During 2009–2011, Colombia experienced extreme hydroclimatic events associated with the extreme phases of El Niño–Southern Oscillation (ENSO). Here, we study the dynamics of diverse land-atmosphere phenomena involved in such anomalous events at continental, regional, and local scales. Standardized anomalies of precipitation, 2-m temperature, total column water (TCW), volumetric soil water (VSW), temperature at 925 hPa, surface sensible heat (SSH), latent heat (SLH), evaporation (EVP), and liquid water equivalent thickness (LWET) are analyzed to assess atmosphere-land controls and relationships over tropical South America (TropSA) during 1986–2013 (long term) and 2009–2011 (ENSO extreme phases). An assessment of the interannual covariability between precipitation and 2-m temperature is performed using singular value decomposition (SVD) to identify the dominant spatiotemporal modes of hydroclimatic variability over the region’s largest river basins (Amazon, Orinoco, Tocantins, Magdalena-Cauca, and Essequibo). ENSO, its evolution in time, and strong and consistent spatial structures emerge as the dominant mode of variability. In situ anomalies during both extreme phases of ENSO 2009–2011 over the Magdalena-Cauca River basins are linked at the continental scale. The ENSO-driven hydroclimatic effects extend from the diurnal cycle to interannual timescales, as reflected in temperature data from tropical glaciers and the rain-snow boundary in the highest peaks of the Central Andes of Colombia to river levels along the Caribbean lowlands of the Magdalena-Cauca River basin.

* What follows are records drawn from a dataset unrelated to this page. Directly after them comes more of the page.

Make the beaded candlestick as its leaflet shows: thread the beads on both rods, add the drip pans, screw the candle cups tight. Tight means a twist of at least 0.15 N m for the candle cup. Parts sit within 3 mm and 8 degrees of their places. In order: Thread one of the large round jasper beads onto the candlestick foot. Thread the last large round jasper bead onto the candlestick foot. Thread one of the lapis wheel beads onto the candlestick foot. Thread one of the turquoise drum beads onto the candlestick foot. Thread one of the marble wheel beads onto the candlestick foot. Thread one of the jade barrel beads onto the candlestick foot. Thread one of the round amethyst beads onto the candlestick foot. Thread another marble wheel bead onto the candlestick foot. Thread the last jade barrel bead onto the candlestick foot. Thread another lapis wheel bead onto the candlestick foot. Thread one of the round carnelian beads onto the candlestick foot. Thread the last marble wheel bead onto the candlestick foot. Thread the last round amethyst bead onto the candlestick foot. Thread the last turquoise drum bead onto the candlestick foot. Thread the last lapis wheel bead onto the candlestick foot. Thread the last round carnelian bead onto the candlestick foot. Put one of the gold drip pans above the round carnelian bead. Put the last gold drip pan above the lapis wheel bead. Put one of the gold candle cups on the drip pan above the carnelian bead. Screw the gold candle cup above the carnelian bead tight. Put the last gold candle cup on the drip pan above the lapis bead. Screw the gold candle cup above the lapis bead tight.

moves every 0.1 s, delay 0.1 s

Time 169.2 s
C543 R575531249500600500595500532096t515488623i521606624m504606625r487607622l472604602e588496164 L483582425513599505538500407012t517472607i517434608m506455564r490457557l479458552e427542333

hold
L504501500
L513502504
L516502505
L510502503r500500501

M. Bedoya’s work was supported through “Vulnerability and Adaptation to Climate Extremes in the Americas (VACEA),” part of the International Research Initiative on Adaptation to Climate Change, International Development Research Centre (IDRC) of Canada. The work of G. Poveda and J. J. Vélez made part of the contribution of Universidad Nacional de Colombia to VACEA. We are grateful to IDEAM of Colombia for allowing access to hydrological data. Part of G. Poveda’s work was made possible through a visiting scientist fellowship from the National Center for Atmospheric Research (NCAR), in Boulder, CO, USA. NCAR is sponsored by the National Science Foundation. We are grateful to Yuhan Rao for his comments on the paper. We are also grateful for access to ERA-Interim, GPCC, and GRACE data processed by Sean Swenson with the gravity solutions from the CSR processing center supported by the NASA MEaSUREs Program.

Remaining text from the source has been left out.